Member of the Telangana Legislative Assembly for Wyra
- In office 2014–2018
- Preceded by: Banoth Chandravathi
- Succeeded by: Lavudya Ramulu Nayak

Personal details
- Born: 3 May 1963 Erlapudi, Khammam district, Andhra Pradesh, India
- Died: 27 May 2025 (aged 62) Hyderabad, Telangana, India
- Party: Telangana Rashtra Samithi YSR Congress (until 2014)
- Spouse: Manjula
- Children: Two

= Banoth Madanlal =

Indian politician (1963–2025)

Banoth Madanlal (3 May 1963 – 27 May 2025) was an Indian politician. He represented Wyra constituency in Khammam district. Earlier he was with YSR Congress Party. In 2014, he joined the Telangana Rashtra Samithi (TRS) party.

==Early life==
Madanlal was born on 3 May 1963 in Erlapudi Village, Raghunadhapalem, Khammam to Mansingh. He completed a bachelor of arts degree from Govt S.R & B.G.N.R College, Khammam, affiliated with Osmania University.

==Political career==
Banoth Madan Lal started his political career as Eerlapudi Sarpanch and later as an MPTC member and joined YSR Congress Party. He was a legislator in the Telangana Legislative Assembly from Wyra constituency between 2014 and 2018, as a member of the YSRCP. He defeated his nearest competitor Banoth Balaji and was elected as Member of the Legislative Assembly (MLA) with the highest majority of 59,318 votes. He quit the YSR Congress Party and joined Telangana Rashtra Samithi on 2 September 2014. Earlier he had contested as an Independent and lost. He contested the 2018 Elections in Telangana Rashtra Samithi and lost to Independent Candidate Lavudya Ramulu Nayak.

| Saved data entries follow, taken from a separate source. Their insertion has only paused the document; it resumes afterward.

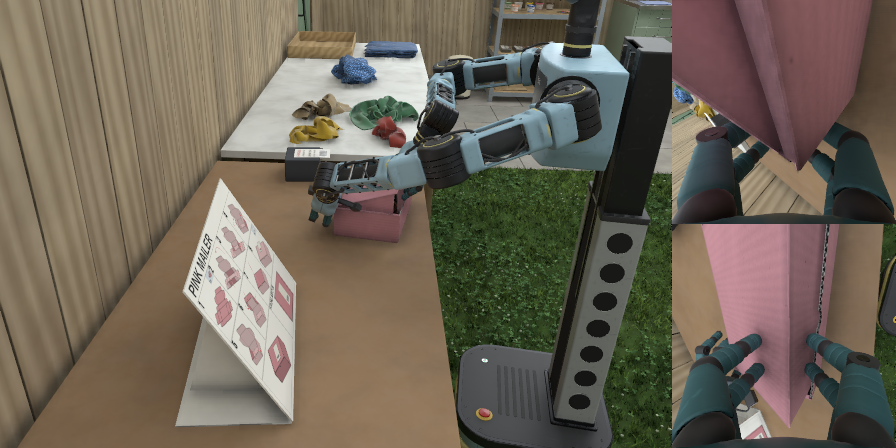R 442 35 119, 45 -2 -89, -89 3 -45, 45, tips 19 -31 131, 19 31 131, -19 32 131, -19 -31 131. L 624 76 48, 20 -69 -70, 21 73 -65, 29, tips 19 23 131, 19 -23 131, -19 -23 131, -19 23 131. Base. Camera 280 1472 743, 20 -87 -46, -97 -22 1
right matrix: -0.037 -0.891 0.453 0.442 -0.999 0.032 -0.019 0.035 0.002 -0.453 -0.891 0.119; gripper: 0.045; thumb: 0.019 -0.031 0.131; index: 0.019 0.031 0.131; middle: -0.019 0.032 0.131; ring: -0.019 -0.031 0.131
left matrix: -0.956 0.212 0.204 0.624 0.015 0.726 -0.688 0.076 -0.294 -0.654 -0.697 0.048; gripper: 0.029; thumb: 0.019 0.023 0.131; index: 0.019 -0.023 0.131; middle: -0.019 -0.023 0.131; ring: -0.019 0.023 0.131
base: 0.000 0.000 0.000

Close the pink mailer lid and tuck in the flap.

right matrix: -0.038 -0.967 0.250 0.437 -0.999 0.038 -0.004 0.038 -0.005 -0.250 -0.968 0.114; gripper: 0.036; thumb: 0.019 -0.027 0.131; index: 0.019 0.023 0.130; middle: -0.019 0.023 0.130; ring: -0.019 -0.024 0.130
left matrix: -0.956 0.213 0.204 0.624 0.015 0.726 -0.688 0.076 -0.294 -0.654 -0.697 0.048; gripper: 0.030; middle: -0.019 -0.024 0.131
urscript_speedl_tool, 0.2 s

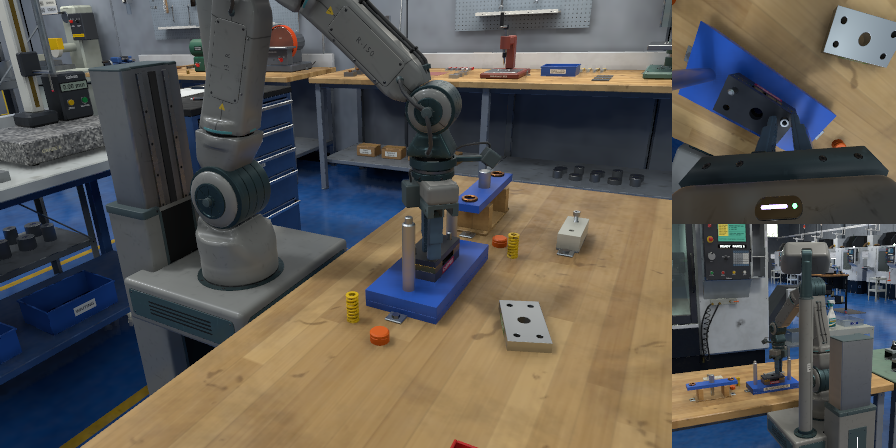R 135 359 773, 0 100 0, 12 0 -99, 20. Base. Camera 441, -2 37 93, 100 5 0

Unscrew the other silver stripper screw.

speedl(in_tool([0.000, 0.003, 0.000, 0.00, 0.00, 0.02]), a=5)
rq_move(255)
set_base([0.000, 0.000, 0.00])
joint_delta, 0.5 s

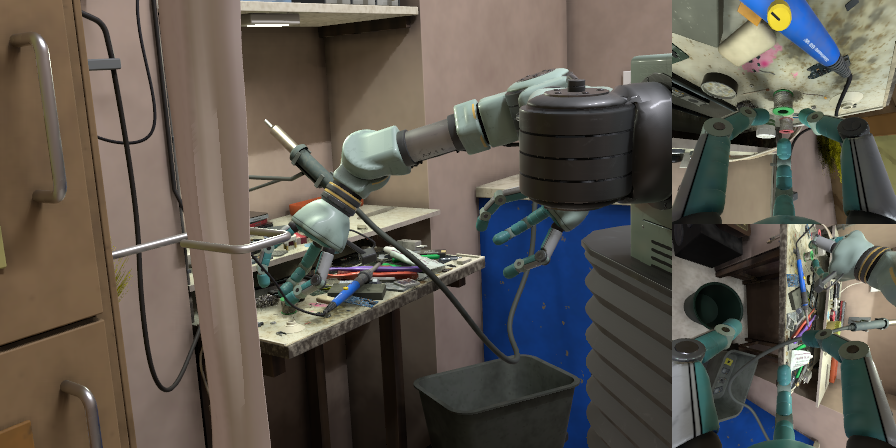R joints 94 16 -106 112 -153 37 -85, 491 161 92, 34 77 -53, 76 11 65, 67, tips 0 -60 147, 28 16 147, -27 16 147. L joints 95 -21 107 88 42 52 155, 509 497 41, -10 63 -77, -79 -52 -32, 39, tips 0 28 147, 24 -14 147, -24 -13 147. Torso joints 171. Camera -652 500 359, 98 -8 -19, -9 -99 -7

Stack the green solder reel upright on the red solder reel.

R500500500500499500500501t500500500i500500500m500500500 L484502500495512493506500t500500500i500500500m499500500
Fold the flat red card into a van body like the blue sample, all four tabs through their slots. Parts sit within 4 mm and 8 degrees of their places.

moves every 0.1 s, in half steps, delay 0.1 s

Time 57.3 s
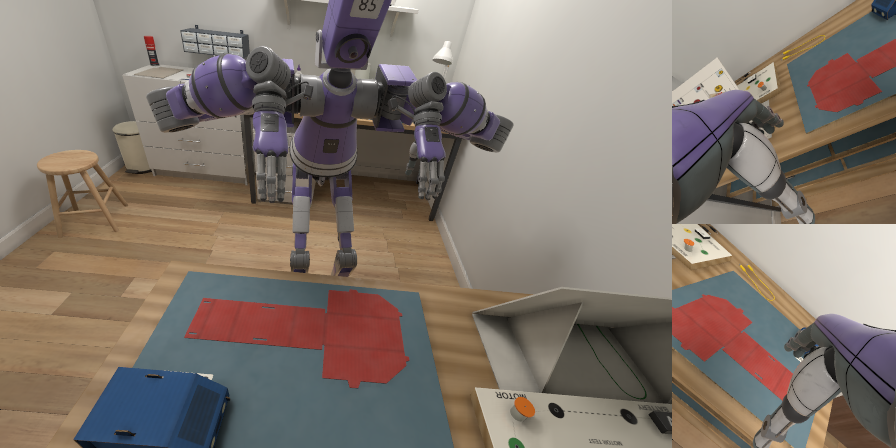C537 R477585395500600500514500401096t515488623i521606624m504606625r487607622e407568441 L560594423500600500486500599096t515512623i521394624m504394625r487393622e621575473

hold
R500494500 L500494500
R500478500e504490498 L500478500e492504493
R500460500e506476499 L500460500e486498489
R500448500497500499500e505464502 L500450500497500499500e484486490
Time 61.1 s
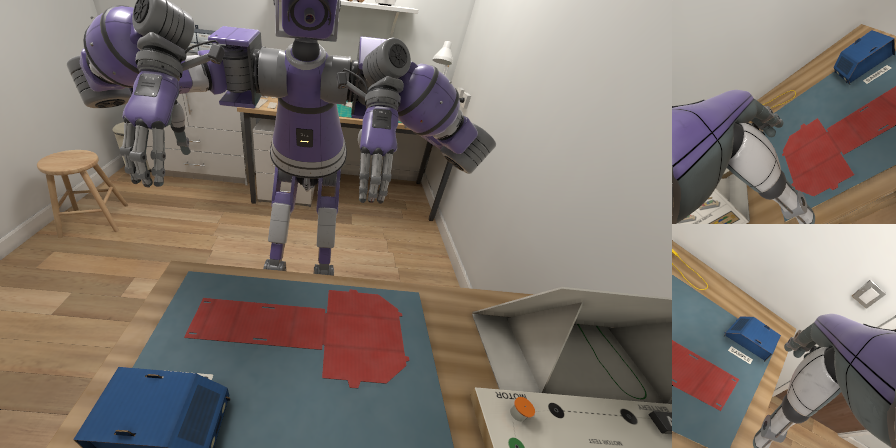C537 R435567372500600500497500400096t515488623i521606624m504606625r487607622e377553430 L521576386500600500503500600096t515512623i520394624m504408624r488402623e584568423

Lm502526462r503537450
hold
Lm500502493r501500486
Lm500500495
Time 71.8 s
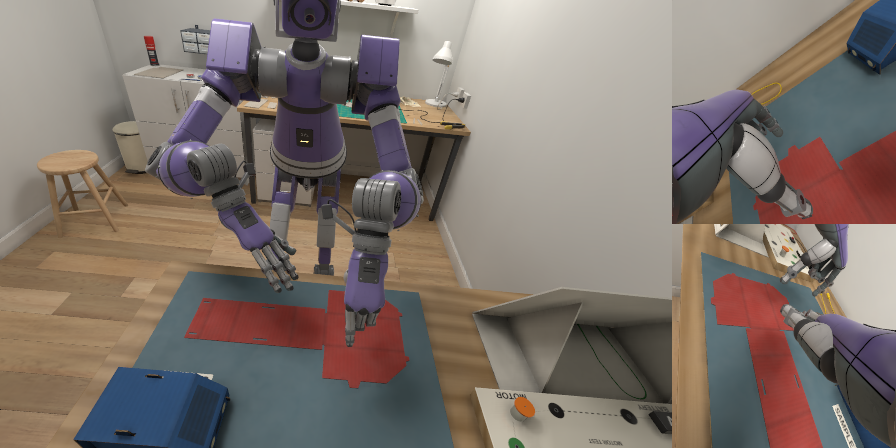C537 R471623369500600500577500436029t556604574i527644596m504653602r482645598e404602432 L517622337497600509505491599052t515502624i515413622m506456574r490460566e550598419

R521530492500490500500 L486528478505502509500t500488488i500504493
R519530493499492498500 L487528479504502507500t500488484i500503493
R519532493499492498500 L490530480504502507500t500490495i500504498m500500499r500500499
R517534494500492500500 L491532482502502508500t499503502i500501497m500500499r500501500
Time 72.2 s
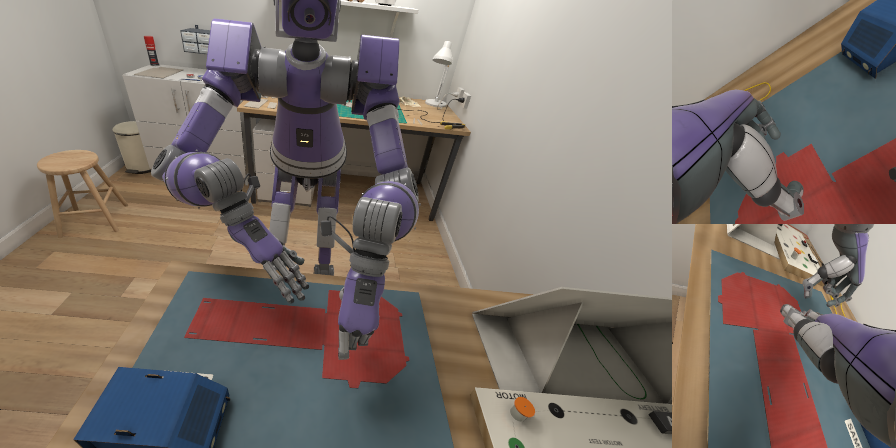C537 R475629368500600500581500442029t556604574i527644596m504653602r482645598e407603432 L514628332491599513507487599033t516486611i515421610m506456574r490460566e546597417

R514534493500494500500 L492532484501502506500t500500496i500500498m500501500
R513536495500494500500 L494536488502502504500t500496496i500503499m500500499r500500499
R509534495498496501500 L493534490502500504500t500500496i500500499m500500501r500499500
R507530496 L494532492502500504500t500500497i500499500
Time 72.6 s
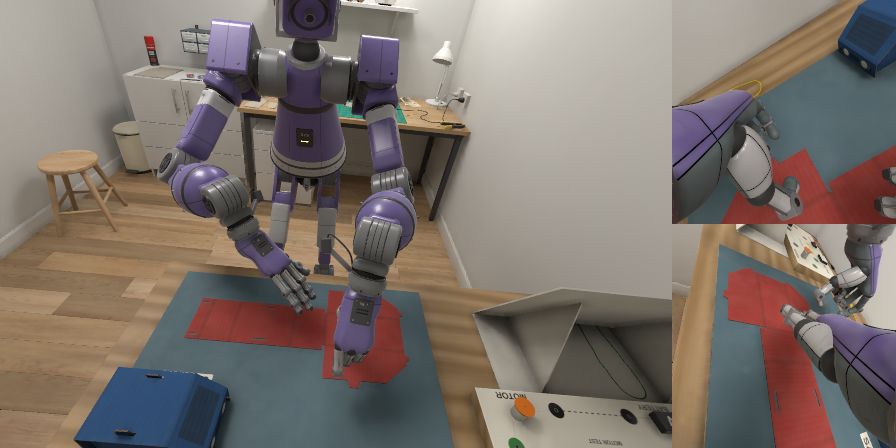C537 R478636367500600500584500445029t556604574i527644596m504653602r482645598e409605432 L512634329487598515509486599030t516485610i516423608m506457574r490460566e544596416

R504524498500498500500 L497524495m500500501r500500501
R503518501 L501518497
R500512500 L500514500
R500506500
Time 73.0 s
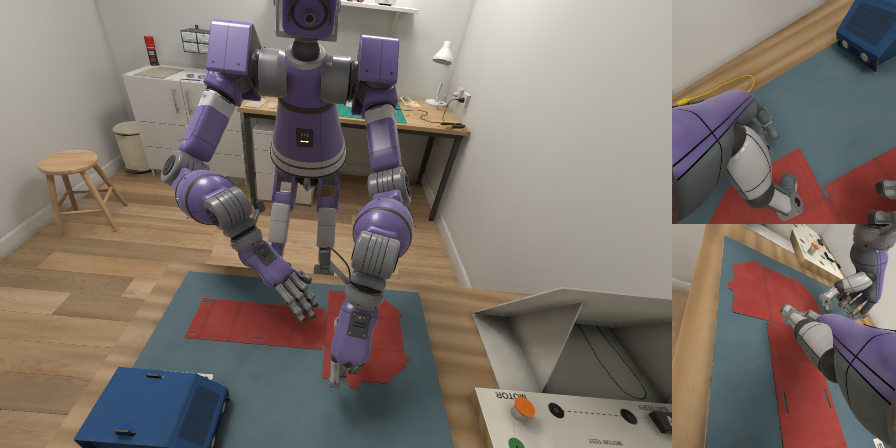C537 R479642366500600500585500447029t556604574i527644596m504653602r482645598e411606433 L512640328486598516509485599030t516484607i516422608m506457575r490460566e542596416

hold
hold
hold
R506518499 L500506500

| Year | Constituency | Political Party | Result |
|---|---|---|---|
| 2009 | Wyra | Independent | Lost |
| 2014 | Wyra | YSR Congress Party | Won |
| 2018 | Wyra | Telangana Rashtra Samithi | Lost |
| 2023 | Wyra | Telangana Rashtra Samithi | Lost |

==Personal life and death==
Madanlal was married to Manjula and had two children Mrugenderlal (IAS) and Manisha Laxmi.

Madanlal died of heart disease on 27 May 2025, at the age of 62.